Bitcoin’s bull run has entered a new phase, with prices steadily climbing and volatility dropping—mirroring trends in traditional financial markets. Since November 2024, BTC has surged 68% from $70,000 to over $118,000, yet both realized and implied volatility have declined sharply. This marks a shift from previous cycles, where rising prices typically fueled wild swings.
Analysts say the change reflects growing institutional adoption. Volmex’s BVIV index, which measures 30-day implied volatility from bitcoin options, dropped from 70% to 40% since January 2025, its lowest since October 2023. Deribit’s DVOL shows a similar pattern. Unlike retail-fueled parabolic rallies of the past, this cycle is characterized by orderly institutional flows, dampening price fluctuations.
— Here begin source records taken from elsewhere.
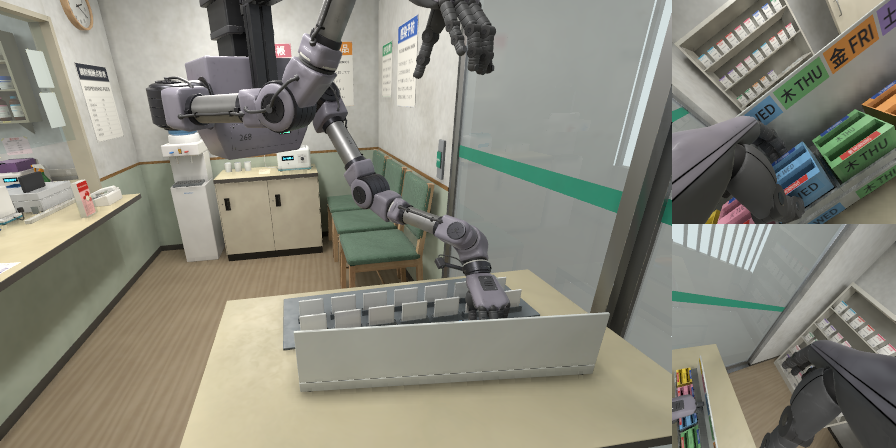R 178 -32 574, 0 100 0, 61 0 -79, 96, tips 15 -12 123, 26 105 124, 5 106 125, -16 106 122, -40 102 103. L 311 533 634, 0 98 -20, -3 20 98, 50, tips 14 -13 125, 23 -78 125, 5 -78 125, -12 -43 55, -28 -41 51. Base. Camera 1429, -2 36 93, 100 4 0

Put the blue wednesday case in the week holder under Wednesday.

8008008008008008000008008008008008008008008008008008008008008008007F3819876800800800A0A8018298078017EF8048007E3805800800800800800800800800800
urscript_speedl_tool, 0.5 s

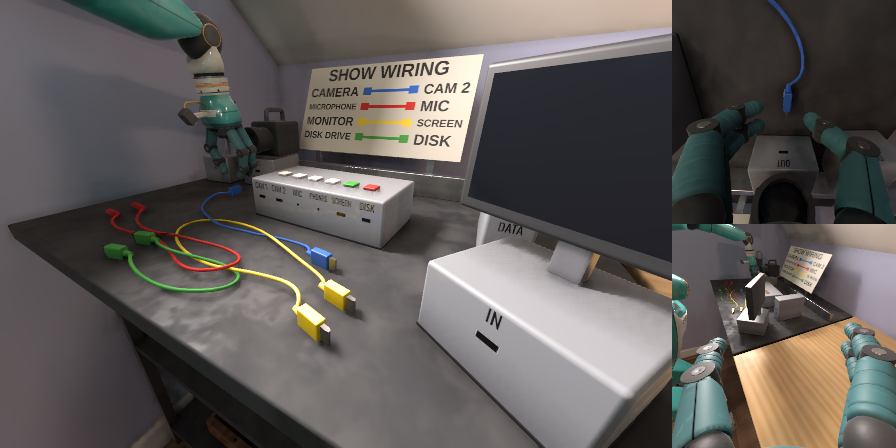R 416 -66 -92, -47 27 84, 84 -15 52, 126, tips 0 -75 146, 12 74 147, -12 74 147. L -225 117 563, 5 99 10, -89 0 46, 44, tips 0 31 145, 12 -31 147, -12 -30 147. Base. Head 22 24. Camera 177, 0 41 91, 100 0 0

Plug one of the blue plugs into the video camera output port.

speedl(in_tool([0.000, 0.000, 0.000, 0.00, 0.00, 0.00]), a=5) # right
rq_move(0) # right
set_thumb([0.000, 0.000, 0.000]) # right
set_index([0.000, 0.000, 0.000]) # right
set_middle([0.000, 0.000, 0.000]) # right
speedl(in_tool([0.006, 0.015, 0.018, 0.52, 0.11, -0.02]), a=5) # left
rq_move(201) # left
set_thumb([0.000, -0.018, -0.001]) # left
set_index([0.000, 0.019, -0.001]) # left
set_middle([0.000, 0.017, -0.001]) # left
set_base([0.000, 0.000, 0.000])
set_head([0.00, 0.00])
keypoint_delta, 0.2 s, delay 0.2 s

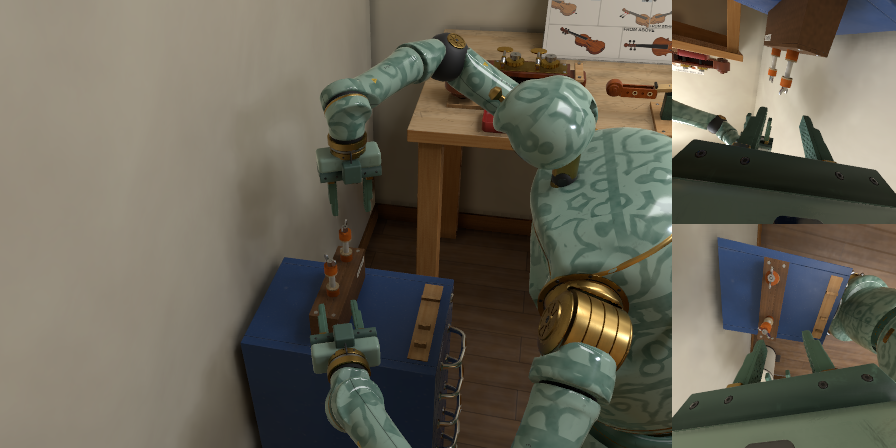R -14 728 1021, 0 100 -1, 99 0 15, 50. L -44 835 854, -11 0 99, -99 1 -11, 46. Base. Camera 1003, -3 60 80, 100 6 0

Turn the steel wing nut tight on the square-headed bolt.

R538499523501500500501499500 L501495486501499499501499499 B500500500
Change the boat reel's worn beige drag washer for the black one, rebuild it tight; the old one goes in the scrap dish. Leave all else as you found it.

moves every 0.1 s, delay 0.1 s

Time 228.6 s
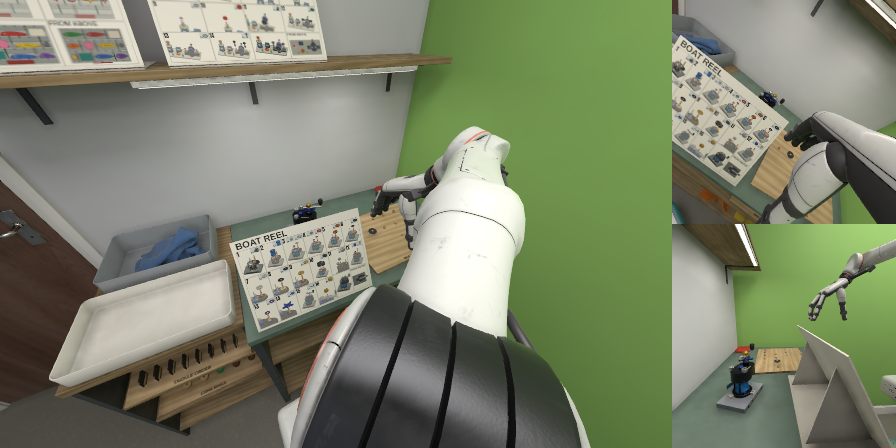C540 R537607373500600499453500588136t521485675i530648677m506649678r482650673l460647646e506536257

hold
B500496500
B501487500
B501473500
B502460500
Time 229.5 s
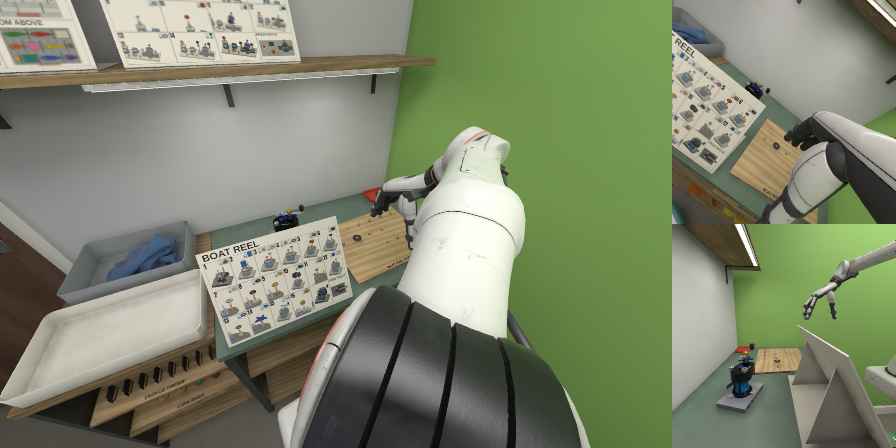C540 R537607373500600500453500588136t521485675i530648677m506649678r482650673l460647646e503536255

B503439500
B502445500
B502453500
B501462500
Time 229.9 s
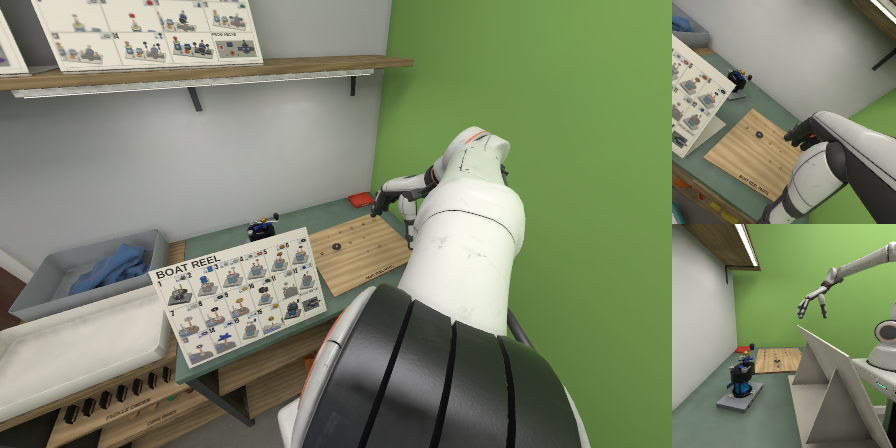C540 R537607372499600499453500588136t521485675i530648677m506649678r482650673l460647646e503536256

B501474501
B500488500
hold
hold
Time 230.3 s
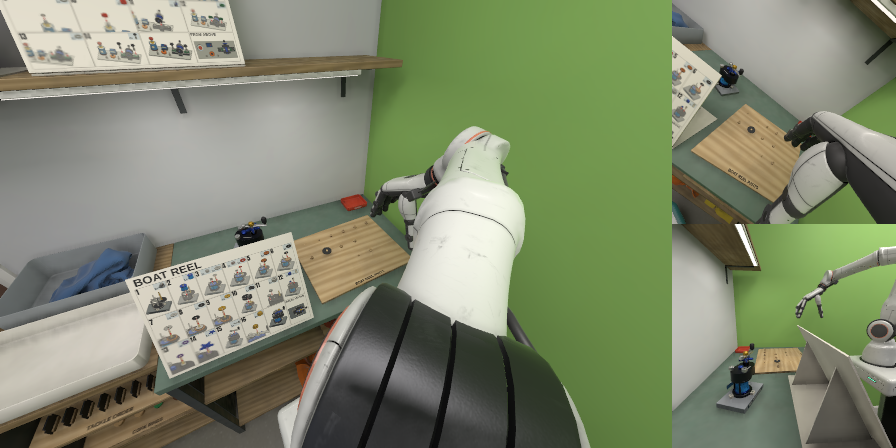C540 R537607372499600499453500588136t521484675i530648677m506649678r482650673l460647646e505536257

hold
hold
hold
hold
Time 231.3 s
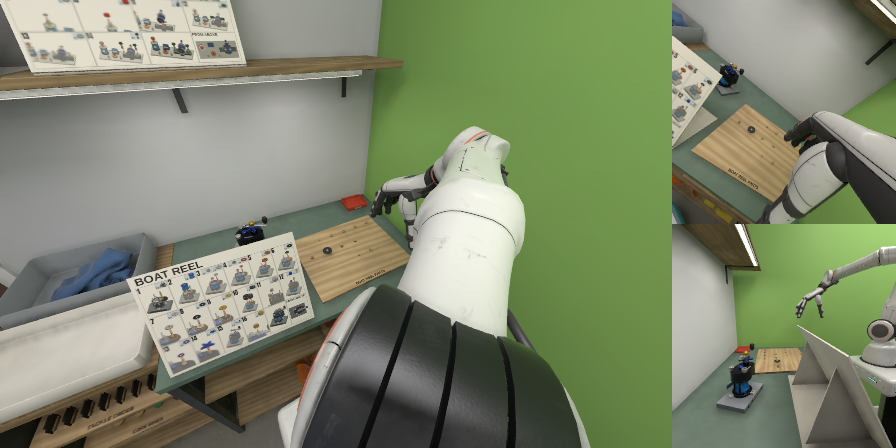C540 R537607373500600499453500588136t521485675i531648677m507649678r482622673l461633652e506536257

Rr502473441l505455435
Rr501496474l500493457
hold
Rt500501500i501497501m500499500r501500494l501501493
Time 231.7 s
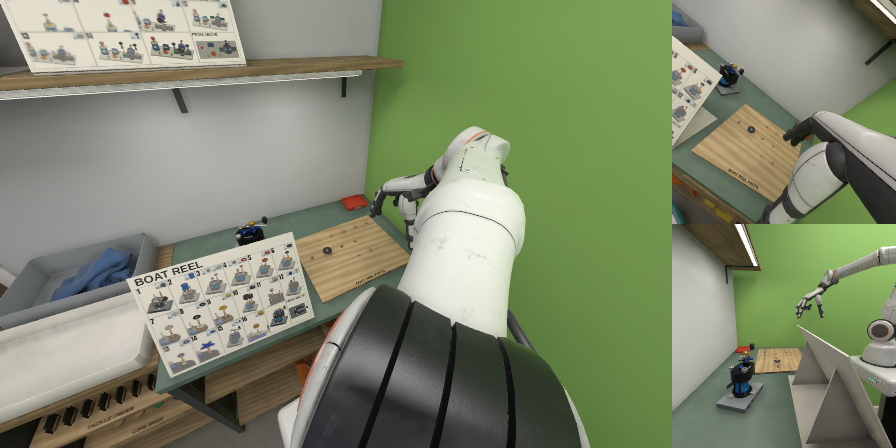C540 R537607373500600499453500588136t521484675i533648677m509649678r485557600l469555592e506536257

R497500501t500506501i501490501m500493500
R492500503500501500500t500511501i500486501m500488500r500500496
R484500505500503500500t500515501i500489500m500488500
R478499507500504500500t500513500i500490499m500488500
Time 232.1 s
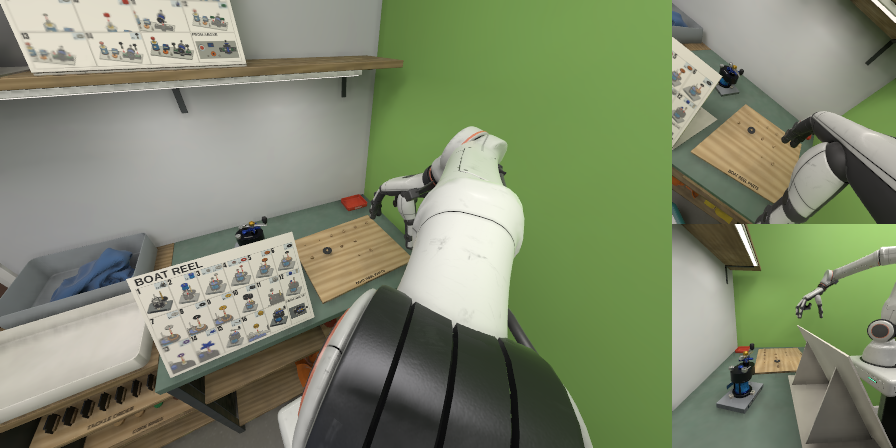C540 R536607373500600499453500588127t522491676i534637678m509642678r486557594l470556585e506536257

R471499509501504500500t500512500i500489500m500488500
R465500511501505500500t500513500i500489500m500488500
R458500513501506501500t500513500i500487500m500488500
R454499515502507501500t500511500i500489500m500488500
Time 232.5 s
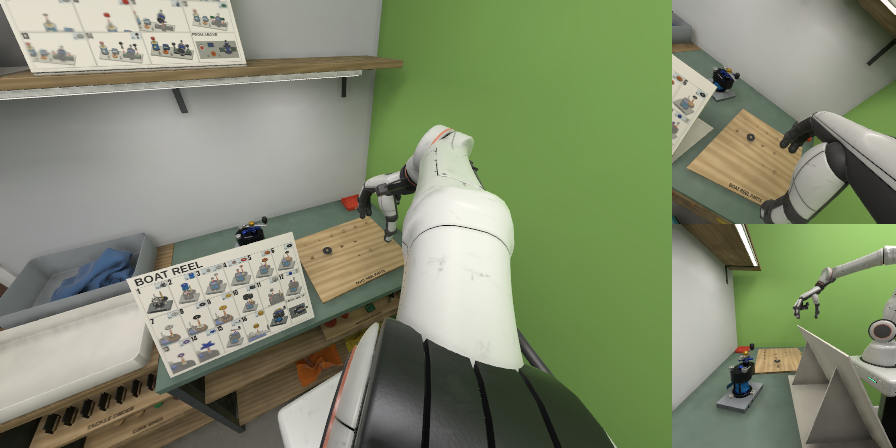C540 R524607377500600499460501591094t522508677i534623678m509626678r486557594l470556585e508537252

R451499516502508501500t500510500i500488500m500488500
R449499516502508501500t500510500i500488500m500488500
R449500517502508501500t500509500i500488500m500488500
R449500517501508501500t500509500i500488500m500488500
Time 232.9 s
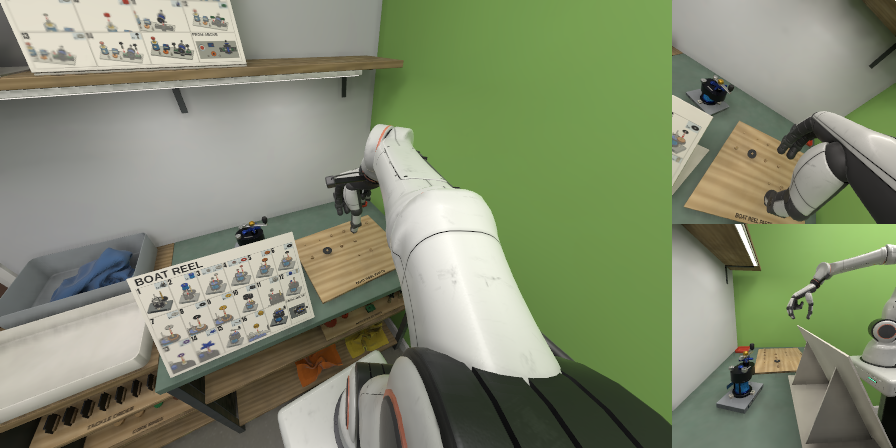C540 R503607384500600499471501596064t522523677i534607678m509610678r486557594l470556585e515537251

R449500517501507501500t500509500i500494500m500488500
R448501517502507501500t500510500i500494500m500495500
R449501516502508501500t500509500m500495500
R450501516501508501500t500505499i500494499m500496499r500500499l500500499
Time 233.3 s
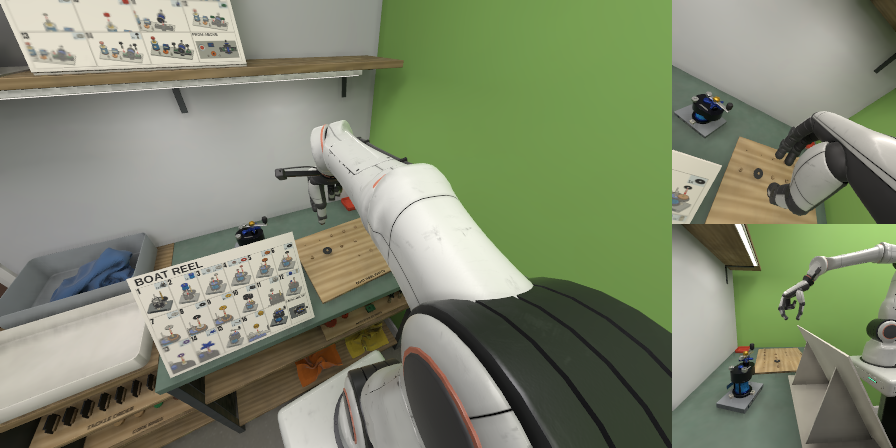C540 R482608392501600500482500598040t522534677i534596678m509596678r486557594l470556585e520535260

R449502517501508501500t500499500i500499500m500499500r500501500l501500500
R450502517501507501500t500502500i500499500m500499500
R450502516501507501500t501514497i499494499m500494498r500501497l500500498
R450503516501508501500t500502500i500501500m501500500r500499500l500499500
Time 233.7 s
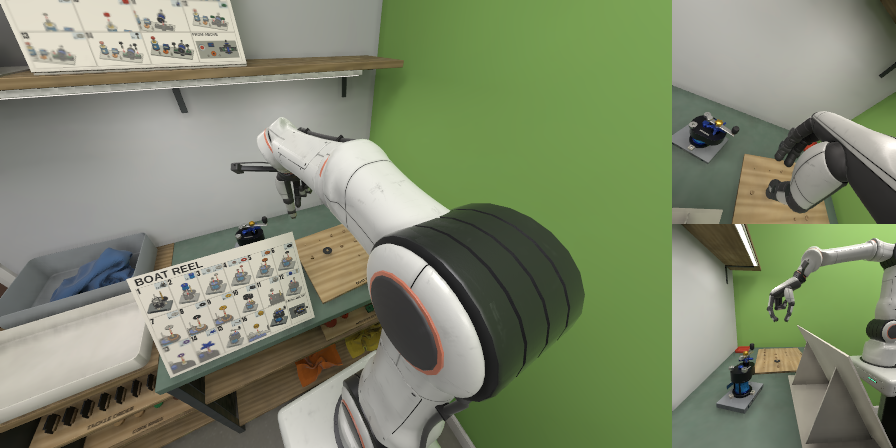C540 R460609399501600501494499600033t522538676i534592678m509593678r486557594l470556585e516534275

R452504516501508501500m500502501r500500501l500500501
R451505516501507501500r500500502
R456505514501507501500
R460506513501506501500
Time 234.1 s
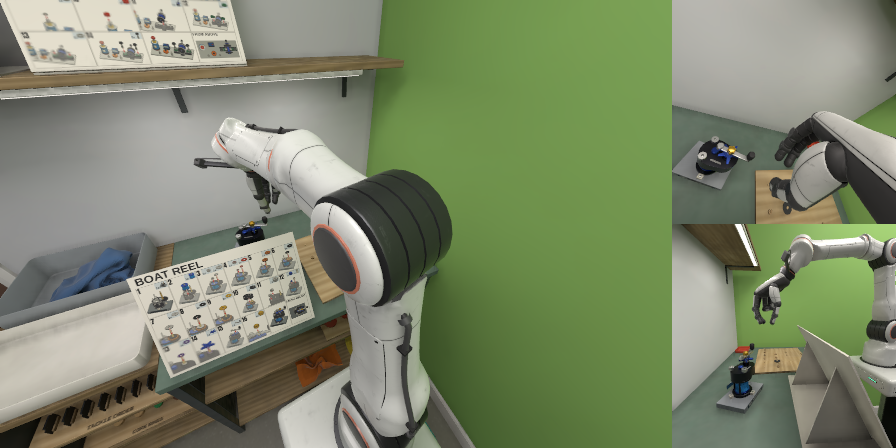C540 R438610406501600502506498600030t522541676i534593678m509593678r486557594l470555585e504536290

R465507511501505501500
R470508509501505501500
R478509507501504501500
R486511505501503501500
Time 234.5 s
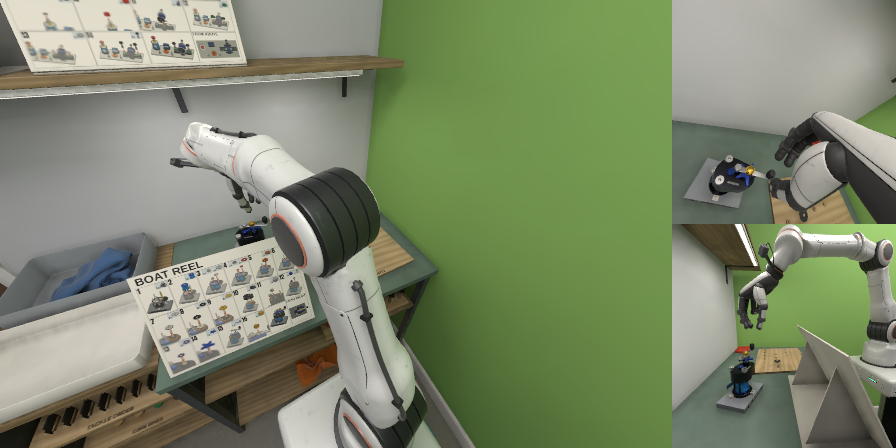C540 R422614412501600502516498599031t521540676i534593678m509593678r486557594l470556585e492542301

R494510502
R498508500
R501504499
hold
Experts attribute the subdued volatility to structural changes. Institutions are selling covered calls to generate yield, especially with the rise of bitcoin ETFs like BlackRock’s IBIT. These strategies suppress implied volatility, even as spot prices rise. Market makers, balancing risks from long vega exposure, also contribute by selling volatility.
Bitcoin’s 30-day realized volatility has dropped from 85% in early 2024 to around 28%—reflecting the calm. Liquidity depth and the maturing asset profile are key reasons, with large players now requiring more capital to move prices. While macro conditions, such as a weakening U.S. dollar and expected rate cuts, support continued growth, analysts caution that volatility could spike if panic sets in.
For now, BTC’s ascent resembles a steady train ride—less speculative, more strategic. As institutional demand grows, bitcoin’s correlation with volatility continues to break down, underscoring its evolution into a more stable financial asset.